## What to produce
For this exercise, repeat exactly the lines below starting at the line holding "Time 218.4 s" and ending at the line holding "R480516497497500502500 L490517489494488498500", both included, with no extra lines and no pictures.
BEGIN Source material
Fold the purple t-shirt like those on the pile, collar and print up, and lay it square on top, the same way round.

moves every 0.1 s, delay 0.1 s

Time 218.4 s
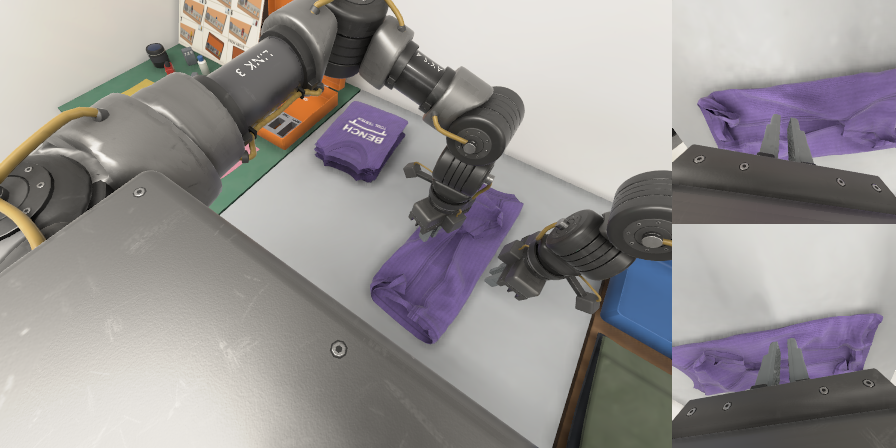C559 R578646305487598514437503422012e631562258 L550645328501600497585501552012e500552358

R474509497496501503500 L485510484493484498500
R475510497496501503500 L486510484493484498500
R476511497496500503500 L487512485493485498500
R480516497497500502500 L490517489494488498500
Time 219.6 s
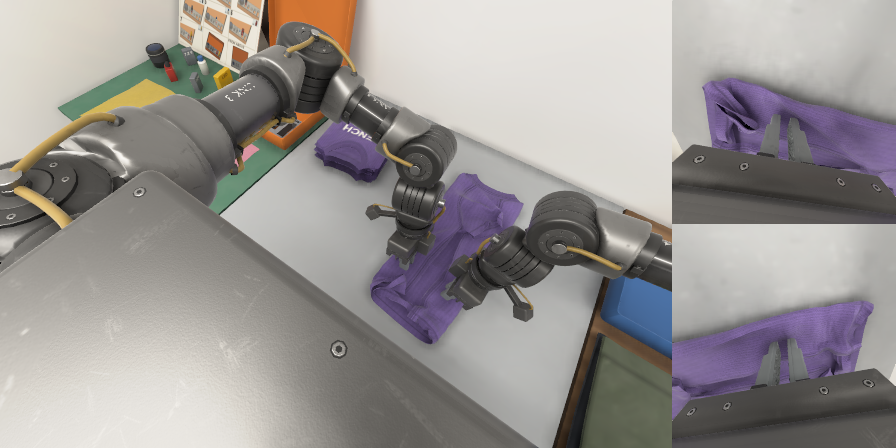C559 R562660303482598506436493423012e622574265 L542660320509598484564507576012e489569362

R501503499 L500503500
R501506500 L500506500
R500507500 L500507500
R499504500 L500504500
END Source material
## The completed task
Time 218.4 s
C559 R578646305487598514437503422012e631562258 L550645328501600497585501552012e500552358

R474509497496501503500 L485510484493484498500
R475510497496501503500 L486510484493484498500
R476511497496500503500 L487512485493485498500
R480516497497500502500 L490517489494488498500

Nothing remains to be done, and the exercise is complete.